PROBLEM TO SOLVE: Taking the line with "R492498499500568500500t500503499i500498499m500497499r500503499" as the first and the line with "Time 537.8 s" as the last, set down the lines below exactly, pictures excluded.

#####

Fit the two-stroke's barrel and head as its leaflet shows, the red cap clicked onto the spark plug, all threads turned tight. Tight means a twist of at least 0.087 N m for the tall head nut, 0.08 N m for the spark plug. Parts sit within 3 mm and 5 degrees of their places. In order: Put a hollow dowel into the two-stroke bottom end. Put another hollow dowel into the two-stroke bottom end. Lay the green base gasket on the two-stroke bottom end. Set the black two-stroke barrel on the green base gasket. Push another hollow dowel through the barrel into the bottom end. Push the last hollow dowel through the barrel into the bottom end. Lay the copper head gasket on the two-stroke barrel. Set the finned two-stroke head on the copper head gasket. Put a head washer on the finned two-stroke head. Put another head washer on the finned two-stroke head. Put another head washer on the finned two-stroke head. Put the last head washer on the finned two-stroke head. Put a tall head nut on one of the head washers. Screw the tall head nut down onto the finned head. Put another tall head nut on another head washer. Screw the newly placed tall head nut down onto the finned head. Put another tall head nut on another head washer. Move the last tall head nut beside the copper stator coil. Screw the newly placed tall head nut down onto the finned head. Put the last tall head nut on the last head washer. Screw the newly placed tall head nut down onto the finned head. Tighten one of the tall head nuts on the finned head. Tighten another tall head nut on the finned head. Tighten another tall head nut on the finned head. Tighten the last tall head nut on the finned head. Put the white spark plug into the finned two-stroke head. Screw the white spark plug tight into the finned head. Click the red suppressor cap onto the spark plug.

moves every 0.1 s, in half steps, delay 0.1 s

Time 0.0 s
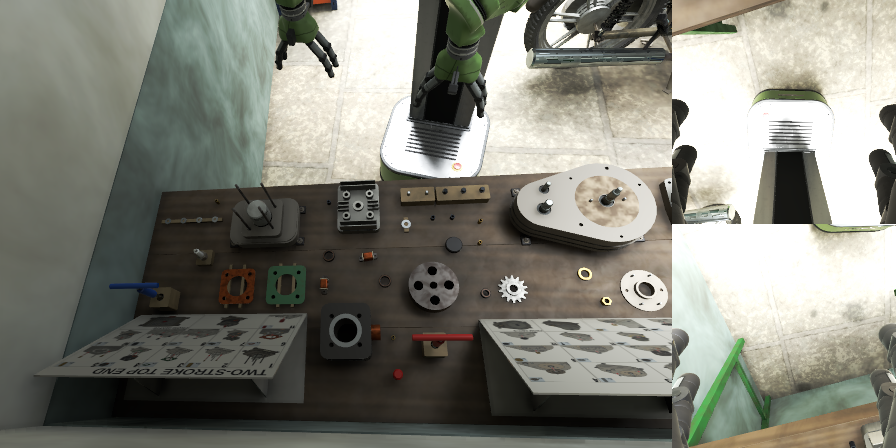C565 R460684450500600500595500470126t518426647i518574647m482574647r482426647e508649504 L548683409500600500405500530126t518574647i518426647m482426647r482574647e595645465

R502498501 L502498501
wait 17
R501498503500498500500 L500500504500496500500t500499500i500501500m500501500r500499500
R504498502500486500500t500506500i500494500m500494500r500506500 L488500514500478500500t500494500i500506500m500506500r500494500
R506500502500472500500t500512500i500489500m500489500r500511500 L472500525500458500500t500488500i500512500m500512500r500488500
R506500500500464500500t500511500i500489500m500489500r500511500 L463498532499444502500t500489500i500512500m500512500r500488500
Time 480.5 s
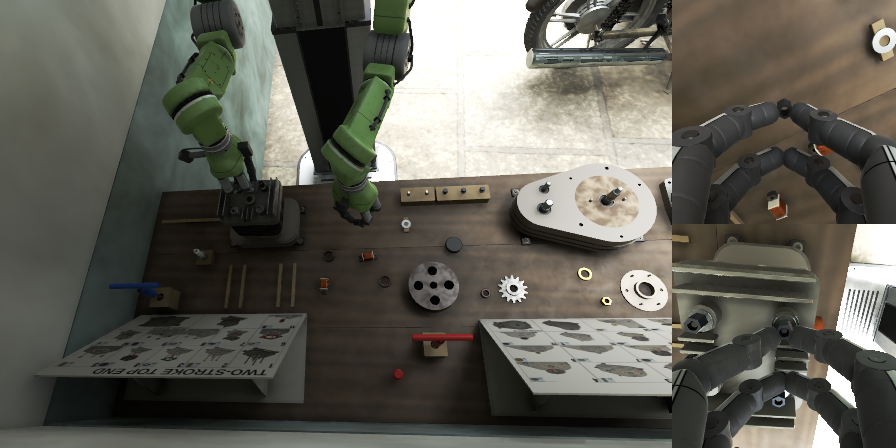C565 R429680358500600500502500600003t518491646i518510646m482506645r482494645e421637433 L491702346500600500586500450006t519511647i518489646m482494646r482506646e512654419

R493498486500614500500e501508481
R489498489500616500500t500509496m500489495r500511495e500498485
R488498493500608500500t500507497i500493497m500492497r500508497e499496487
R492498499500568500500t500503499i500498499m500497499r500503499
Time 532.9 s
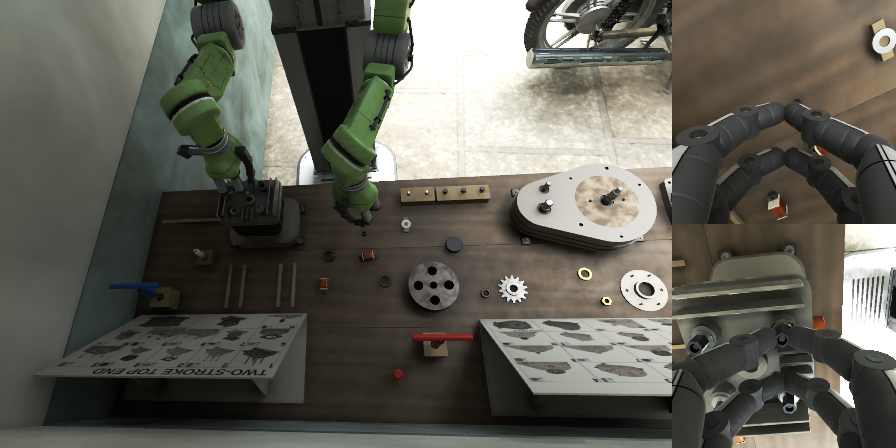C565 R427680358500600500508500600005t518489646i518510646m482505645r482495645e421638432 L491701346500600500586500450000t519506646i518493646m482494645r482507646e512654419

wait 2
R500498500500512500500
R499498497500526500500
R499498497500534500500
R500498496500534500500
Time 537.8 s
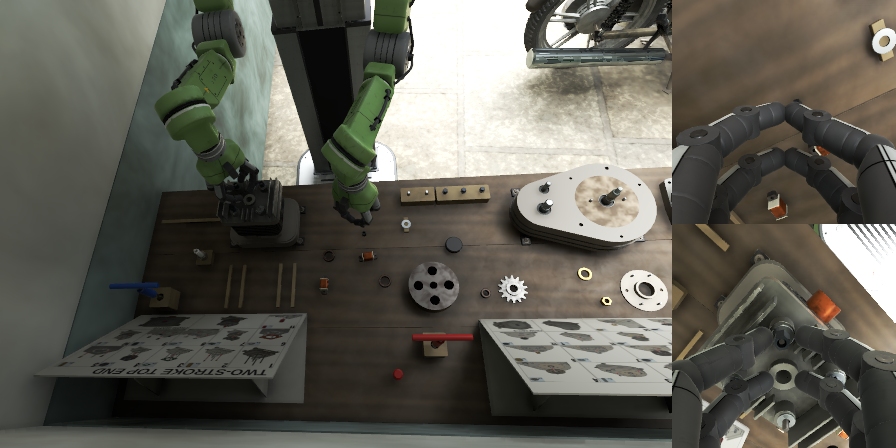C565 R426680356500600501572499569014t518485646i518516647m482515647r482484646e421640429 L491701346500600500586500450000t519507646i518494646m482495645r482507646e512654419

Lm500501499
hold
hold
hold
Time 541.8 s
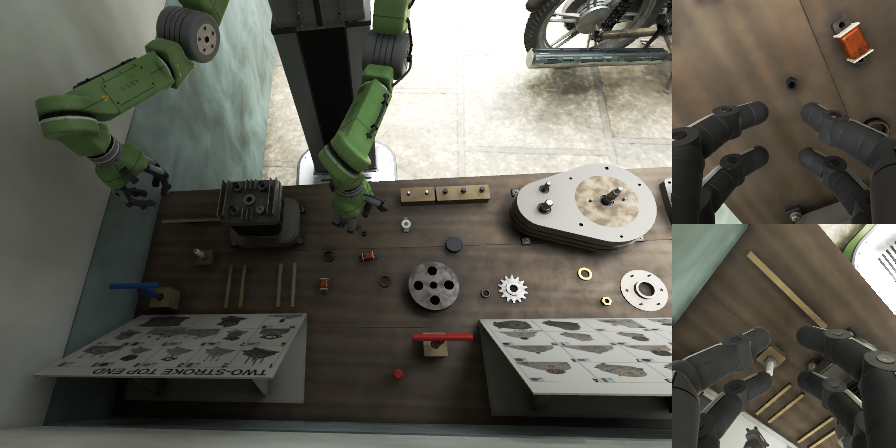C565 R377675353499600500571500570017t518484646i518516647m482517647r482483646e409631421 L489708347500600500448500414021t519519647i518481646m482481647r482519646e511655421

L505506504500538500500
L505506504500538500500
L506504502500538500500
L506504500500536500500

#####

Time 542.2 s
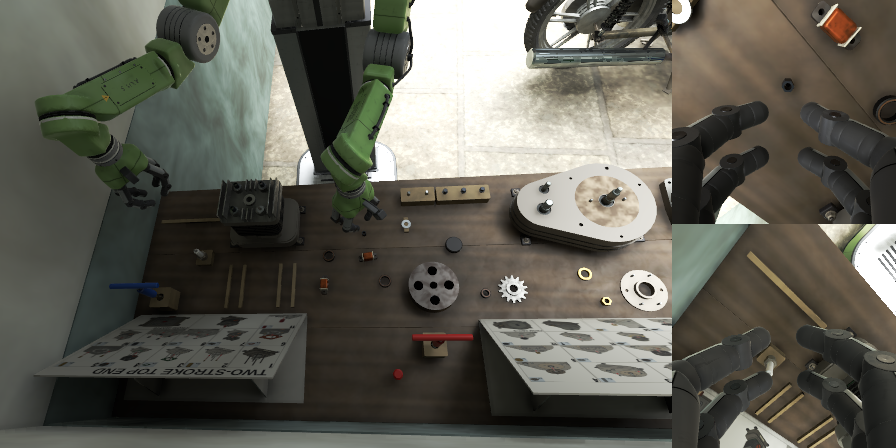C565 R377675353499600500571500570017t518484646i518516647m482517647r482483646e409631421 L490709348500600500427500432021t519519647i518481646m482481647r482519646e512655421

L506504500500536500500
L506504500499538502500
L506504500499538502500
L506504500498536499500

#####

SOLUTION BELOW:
R492498499500568500500t500503499i500498499m500497499r500503499
Time 532.9 s
C565 R427680358500600500508500600005t518489646i518510646m482505645r482495645e421638432 L491701346500600500586500450000t519506646i518493646m482494645r482507646e512654419

wait 2
R500498500500512500500
R499498497500526500500
R499498497500534500500
R500498496500534500500
Time 537.8 s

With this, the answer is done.